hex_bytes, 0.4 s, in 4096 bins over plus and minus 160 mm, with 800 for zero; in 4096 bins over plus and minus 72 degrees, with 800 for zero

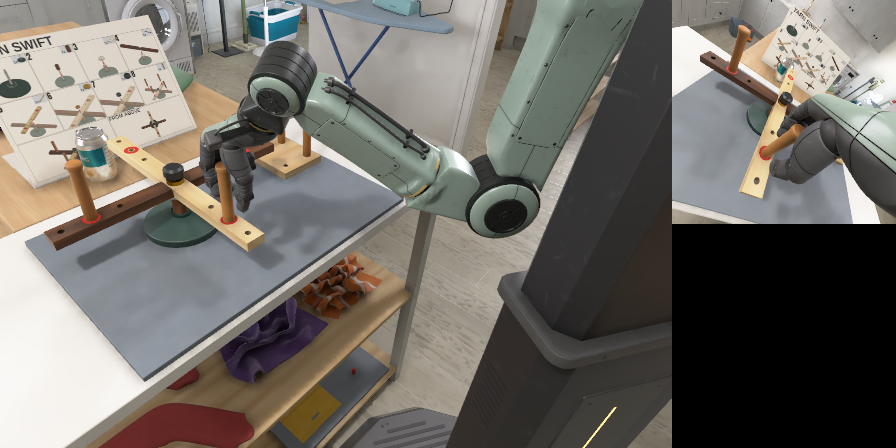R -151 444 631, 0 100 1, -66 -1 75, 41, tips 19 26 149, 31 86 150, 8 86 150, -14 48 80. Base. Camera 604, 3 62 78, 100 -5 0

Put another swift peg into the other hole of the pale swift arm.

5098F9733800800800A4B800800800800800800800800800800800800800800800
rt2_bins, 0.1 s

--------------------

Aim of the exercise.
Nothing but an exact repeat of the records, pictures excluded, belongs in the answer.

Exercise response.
hex_bytes, 0.4 s, in 4096 bins over plus and minus 160 mm, with 800 for zero; in 4096 bins over plus and minus 72 degrees, with 800 for zero

R -151 444 631, 0 100 1, -66 -1 75, 41, tips 19 26 149, 31 86 150, 8 86 150, -14 48 80. Base. Camera 604, 3 62 78, 100 -5 0

Put another swift peg into the other hole of the pale swift arm.

5098F9733800800800A4B800800800800800800800800800800800800800800800
rt2_bins, 0.1 s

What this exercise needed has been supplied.